Дальше день тянется вполне рутинно. Через пару часов я решаю сворачиваться. Хочется куда-нибудь в тень, выпить холодного пива. Половина нереализованного товара уже запакована, и вдруг ко мне подходит колоритная троица. Они как будто перенеслись сюда из 90-х. В центре – невысокий средних лет мужик в очках с золотой оправой, малиновом пиджаке, с огромной золотой цепью на шее. На лице отражается брезгливое презрение к окружающим. По бокам – двое здоровенных жлобов в спортивных костюмах, кожаных куртках (это в такую-то жару!) и с золотыми цепями размером поменьше.
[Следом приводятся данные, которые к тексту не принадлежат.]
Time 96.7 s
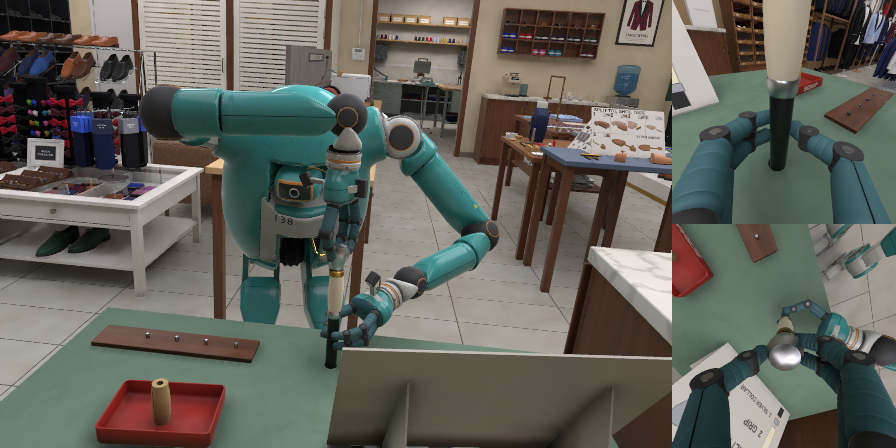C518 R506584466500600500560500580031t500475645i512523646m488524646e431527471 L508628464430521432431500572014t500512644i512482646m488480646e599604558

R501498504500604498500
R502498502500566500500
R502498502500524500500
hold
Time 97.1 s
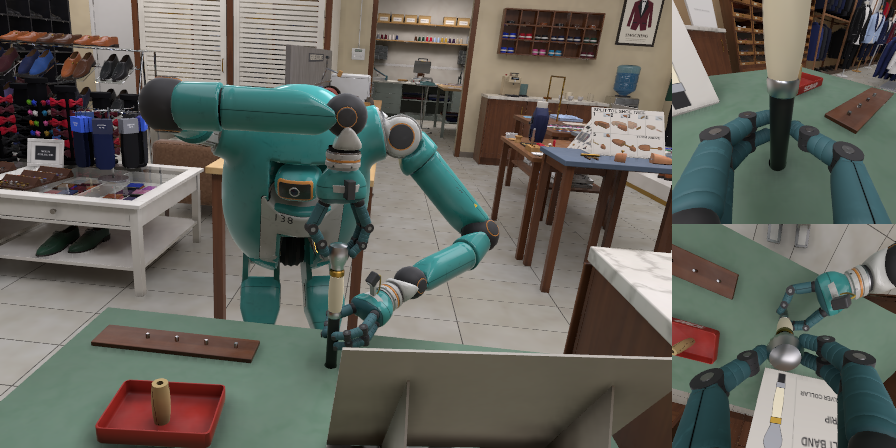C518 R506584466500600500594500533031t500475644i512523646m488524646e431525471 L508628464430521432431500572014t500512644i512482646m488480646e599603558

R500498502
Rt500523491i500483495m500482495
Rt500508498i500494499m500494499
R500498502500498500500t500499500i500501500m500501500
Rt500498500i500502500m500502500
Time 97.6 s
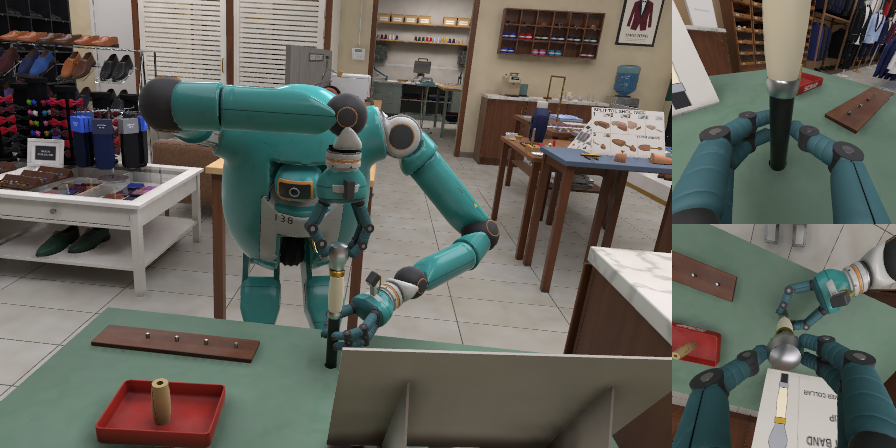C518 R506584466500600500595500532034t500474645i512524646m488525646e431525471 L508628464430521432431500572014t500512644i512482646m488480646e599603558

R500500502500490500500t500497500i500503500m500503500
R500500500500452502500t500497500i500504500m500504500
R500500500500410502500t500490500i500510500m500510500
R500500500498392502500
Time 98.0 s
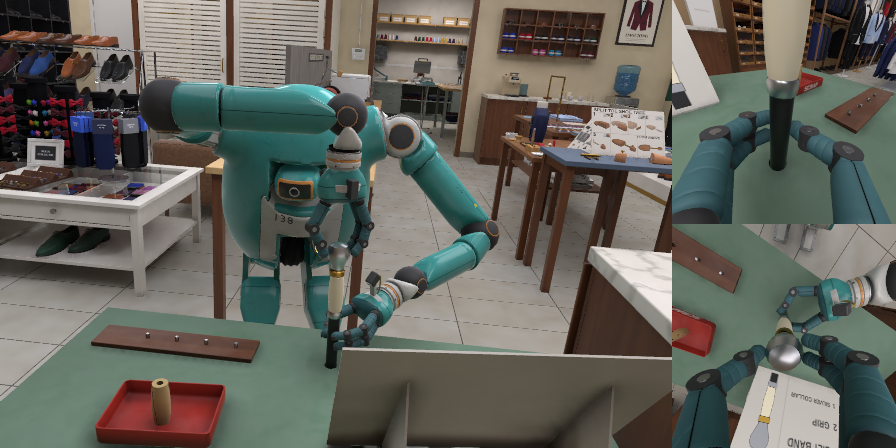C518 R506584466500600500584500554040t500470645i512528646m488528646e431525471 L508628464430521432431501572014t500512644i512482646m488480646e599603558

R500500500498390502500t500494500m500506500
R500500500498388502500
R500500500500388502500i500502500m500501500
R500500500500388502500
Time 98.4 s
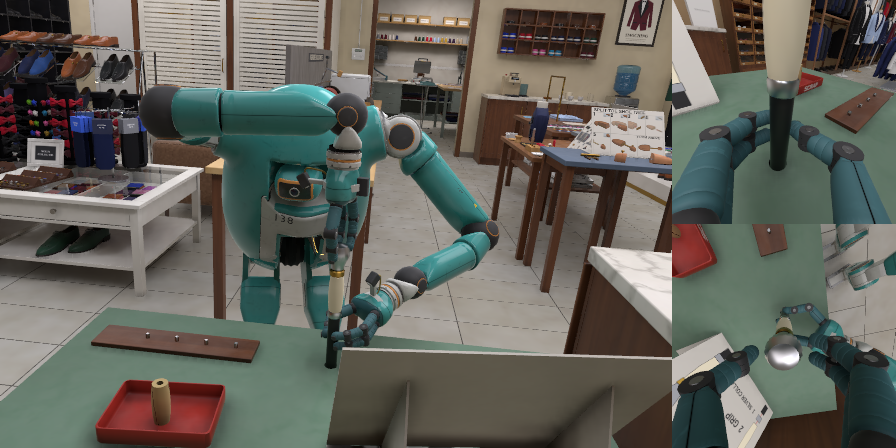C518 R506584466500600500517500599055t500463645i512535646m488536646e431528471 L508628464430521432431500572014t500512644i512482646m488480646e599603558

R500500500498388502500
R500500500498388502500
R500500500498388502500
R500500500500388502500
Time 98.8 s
Тип в малиновом пиджаке говорит.
– У нас спиздили вазу. По нашим сведениям она у тебя.
– Меня не ебет, господа. Лично я ни у кого ничего не крал. А ваза продана. За штуку. Гривен.
– За штуку? Гривен?! – Глаза под очками округляются. – Ты что нас совсем за лохов держишь? Возвращай вазу, сроку тебе три дня. Иначе пиздец. – Тип поворачивается кругом и в сопровождении своих мордоворотов удаляется.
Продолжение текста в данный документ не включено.